The facts are clear. Any meritocracy of genocides is an invented one, and is arbitrary.
Finally, the reader should remember not to mistake greater victimhood with conferred status. Clearly, the quadriplegic is an unequal victim of spinal-cord injury as compared with the paraplegic. Moreover, the paraplegic still has use of two limbs, while the quadriplegic has no functional limbs. However, it does not follow that the quadriplegic is thereby entitled to noticeable special recognition or special rights, least of all from the paraplegic. [In this parable, the quadriplegic is the Jew (especially the Polish Jew) and the paraplegic is the Polish gentile.]
MINIMIZING (EVEN BELITTLING) THE GENOCIDES OF NON-JEWS
Lipstadt (p. 123) quotes William Faulkner, who had said, “the past is never dead. It’s not even past.” (p. 123). Indeed it is, but not always in a positive manner.
The elevation of the Holocaust above the genocides of all other peoples does not merely lead to the marginalization of the latter. It can also encourage the active de-legitimization of the genocides of other peoples. I already mentioned Lipstadt’s minimization of the Nazi genocide of the Gypsies. She does the same to Poles, and in a rather egregious manner.
Lipstadt would have the reader believe that the Germans targeted Poles only because they might engage in anti-Nazi activity. (p. 110). To make this falsehood even stronger, she states that, whereas a Jew only had to be a Jew to attract the murderous ire of the Nazis, a Pole “had to do something” to be murdered. (p. 103). This is nonsense.
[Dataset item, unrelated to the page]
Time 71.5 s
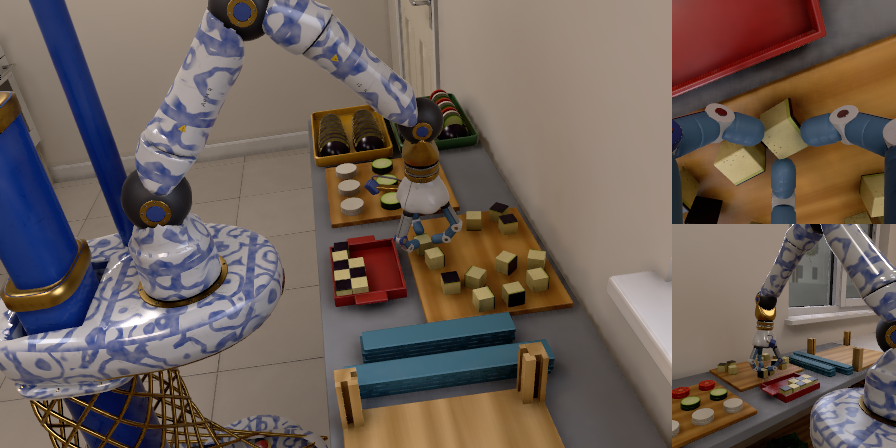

Poles were systematically murdered because they were UNTERMENSCHEN (sub-humans). More on this below.
She also disparages the genocides of eastern European genocides through the rather inane generalization that they were anti-Semites. (p. 104). Is she implying that Poles deserved to be systematically murdered “because they were anti-Semites”? That’s like saying that Jews deserved to be murdered “because they were crooks”.
To make matters worse, Lipstadt follows Timothy Snyder in misinforming the reader that the “3 million Poles”, alongside the “3 million Polish Jews” was invented by Jakub Berman. (pp. 112-113). This is manifestly incorrect. The “3 million Poles” was established by careful postwar research. It still finds support from at least some current historians—notably Tomasz Szarota. Furthermore, uncertainties in this figure go both ways. The Polish Jews murdered amount to 2.7-2.9 million. Andrzej Chmielarz points out that the total number of Polish citizens who lost their lives during WWII could be as low as 4.5 million or as high as 8 million. This means that the number of Polish gentile victims of Nazi German genocide could actually be as high as 5.3 million! [For documentation of these facts, please see pp. 90-91 of the following scholarly IPN publication: Materski and Szarota (eds). 2009. POLSKA 1939-1945: STRATY OSOBOWE I OFIARY REPRESJI POD DWIEMA OKUPACJAMI. Warsaw].
Fact is, Poles were definitely targeted because they were Poles. Centuries-old German racist ideation, against Slavs, did the trick. It did not matter if a Pole “did something” or not! [For details, please read THE FORGOTTEN HOLOCAUST, by Richard C. Lukas.]
Author Deborah E. Lipstadt disregards the pioneering work of Raphael Lemkin, the Polish Jew who coined the term genocide. See Lemkin’s AXIS RULE IN OCCUPIED EUROPE. Lemkin unambiguously identified Poles as well as Jews as victims of Nazi genocide, notwithstanding the fact that the vast majority of Poles escaped death at the hands of the Nazis.